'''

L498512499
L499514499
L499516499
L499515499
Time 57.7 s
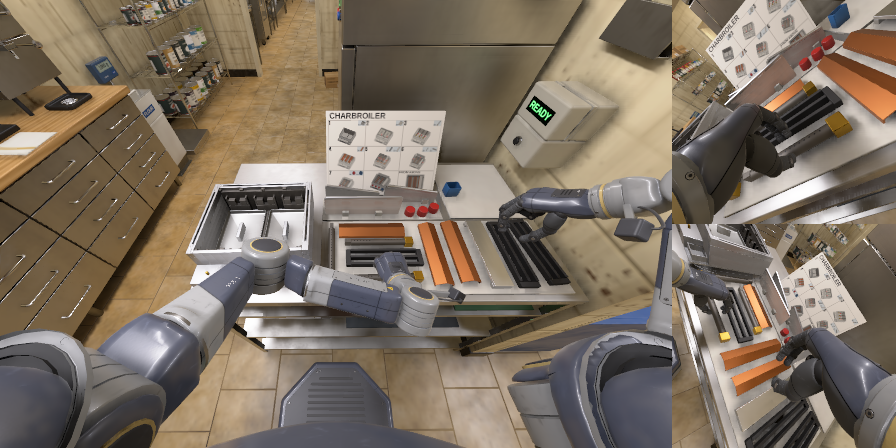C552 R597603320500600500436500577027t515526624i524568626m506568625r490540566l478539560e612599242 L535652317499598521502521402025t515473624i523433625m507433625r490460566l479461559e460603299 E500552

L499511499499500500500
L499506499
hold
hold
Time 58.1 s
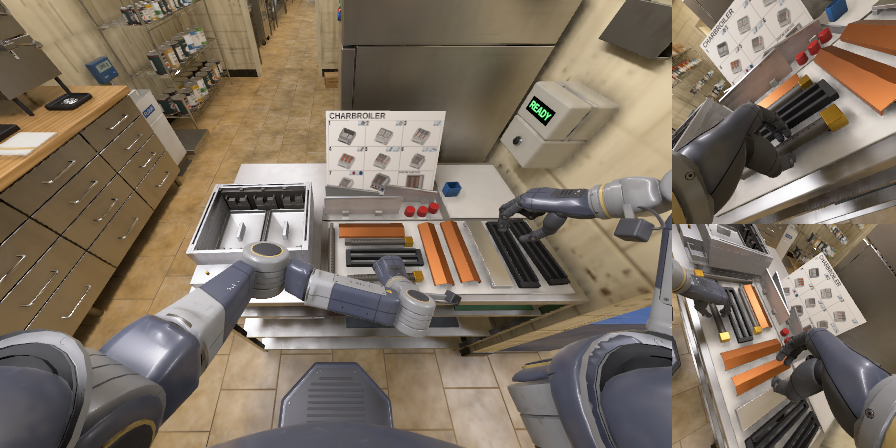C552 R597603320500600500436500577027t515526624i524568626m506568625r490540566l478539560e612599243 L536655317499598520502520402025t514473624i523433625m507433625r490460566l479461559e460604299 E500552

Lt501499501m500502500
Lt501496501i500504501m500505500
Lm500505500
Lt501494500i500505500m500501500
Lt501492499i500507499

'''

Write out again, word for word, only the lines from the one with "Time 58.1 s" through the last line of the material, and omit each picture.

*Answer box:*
Time 58.1 s
C552 R597603320500600500436500577027t515526624i524568626m506568625r490540566l478539560e612599243 L536655317499598520502520402025t514473624i523433625m507433625r490460566l479461559e460604299 E500552

Lt501499501m500502500
Lt501496501i500504501m500505500
Lm500505500
Lt501494500i500505500m500501500
Lt501492499i500507499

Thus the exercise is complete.